Will the Lloyd’s train leave the station in 2018?

Nigel Roberts, Head of Broker Relations — AEGIS London

TS Elliot was the first to report the “whisper down the line at 11.39” suggesting the train was getting ready to depart.  At AEGIS London, we think it’s more likely to be first quarter 2018 when the Lloyd’s market may see real signs of hardening.

What whispers are we hearing?

Until the results are out in Q1 18, it is hard to be certain, but while the consensus is that 2017’s catastrophes have not been a capital event, they have certainly wrought damage to earnings and combined ratios. Lloyd’s and many of its syndicates will in all likelihood be reporting combined ratios north of 100. As a consequence, some syndicates are pulling back in many areas and reviewing their underwriting appetite – which will have a knock-on effect on capacity availability and pricing.

Brokers, too, are feeling the pinch from soft pricing, lower commissions, and from underwriters’ weakening risk appetite. When broker facilities were set up four or five years ago in response to the ongoing soft market conditions, there was some debate as to whether they represented a structural or a cyclical change in the market. The fact that cracks are now starting to show in several of these facilities seems to demonstrate that they were a cyclical phenomenon whose time may now be ending.

This is not to suggest that the market is about to perform a volte face.

There are simply not enough alternatives to match the returns on offer in insurance to entice capital away from the market for now, which means pressure on rates will remain. Lloyd’s itself is unsure of market firmness and is exercising proper caution as it reviews syndicates’ capital plans, which will ensure that any change is gradual and proportionate.

But when too many cross the totemic 100 CR mark, change has to come.

Where do we see opportunity?

Property and cargo are two areas where we are seeing some movement on rate. As rates on primary property increase as a result of this year’s catastrophes, so brokers are finding increasing appetite for deductible buy-backs on wind and hail damage. Our cargo underwriters likewise are finding that as broker facilities start to break apart so there is more opportunity to assess and underwrite risks on a case-by-case basis.

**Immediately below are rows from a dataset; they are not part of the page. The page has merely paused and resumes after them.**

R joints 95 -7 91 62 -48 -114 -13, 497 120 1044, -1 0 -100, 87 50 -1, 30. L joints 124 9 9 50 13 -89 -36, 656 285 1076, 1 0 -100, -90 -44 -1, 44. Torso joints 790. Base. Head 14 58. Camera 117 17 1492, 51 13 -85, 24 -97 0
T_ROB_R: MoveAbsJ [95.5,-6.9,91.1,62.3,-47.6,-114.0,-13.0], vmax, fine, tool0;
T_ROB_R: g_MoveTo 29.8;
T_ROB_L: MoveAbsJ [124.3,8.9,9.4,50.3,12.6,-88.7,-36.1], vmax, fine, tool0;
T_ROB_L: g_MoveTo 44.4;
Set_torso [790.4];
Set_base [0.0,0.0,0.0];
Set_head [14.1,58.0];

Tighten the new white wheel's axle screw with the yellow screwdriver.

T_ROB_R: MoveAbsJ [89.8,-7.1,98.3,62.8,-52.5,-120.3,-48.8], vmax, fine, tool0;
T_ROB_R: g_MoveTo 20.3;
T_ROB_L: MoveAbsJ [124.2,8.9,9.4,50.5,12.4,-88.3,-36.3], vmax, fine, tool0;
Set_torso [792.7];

What does 2018 have in store?

We think there will be rate movement in 2018, particularly after the Q1 reporting season demonstrates what, if any, damage there has been to capital. As a result, underwriting Ts and Cs will likely harden and there will be some improvement in property and cargo rate as part of a timely review in the face of changing market conditions.

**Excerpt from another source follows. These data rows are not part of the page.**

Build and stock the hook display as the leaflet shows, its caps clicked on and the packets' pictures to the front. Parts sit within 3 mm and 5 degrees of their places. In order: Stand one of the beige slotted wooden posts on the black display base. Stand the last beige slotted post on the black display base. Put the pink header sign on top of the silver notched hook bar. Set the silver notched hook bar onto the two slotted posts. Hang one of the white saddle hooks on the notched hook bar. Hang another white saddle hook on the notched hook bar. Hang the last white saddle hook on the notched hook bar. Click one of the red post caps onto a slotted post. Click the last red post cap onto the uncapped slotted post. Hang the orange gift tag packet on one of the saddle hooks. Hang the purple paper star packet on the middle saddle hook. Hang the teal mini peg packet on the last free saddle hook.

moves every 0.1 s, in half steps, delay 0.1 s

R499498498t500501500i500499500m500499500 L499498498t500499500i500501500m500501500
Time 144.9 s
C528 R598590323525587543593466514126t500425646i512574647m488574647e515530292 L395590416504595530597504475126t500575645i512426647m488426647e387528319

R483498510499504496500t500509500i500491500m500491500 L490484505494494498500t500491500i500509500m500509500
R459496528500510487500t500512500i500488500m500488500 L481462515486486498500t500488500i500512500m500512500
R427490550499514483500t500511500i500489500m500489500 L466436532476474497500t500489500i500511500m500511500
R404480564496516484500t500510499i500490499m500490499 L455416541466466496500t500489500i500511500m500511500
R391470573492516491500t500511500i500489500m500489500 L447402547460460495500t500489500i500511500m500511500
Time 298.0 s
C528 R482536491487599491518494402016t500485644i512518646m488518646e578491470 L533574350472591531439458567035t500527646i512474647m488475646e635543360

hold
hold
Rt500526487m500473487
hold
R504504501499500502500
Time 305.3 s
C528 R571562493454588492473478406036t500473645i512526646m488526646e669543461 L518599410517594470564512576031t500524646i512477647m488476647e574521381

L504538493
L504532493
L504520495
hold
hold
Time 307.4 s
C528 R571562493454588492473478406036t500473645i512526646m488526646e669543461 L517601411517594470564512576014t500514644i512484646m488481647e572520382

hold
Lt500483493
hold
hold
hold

But will the market turn or simply firm a little? To put it another way: were Elliot’s railway cat, Skimbleshanks, to “appear and saunter to the rear” would he signal the Lloyd’s train is “off at last for the northern part of the Northern Hemisphere?” Unlikely. But we may well be headed for somewhere where more thoughtful underwriters are empowered to assess cases on their merits and tailor the cover, and the rate, to the risk that is in front of them.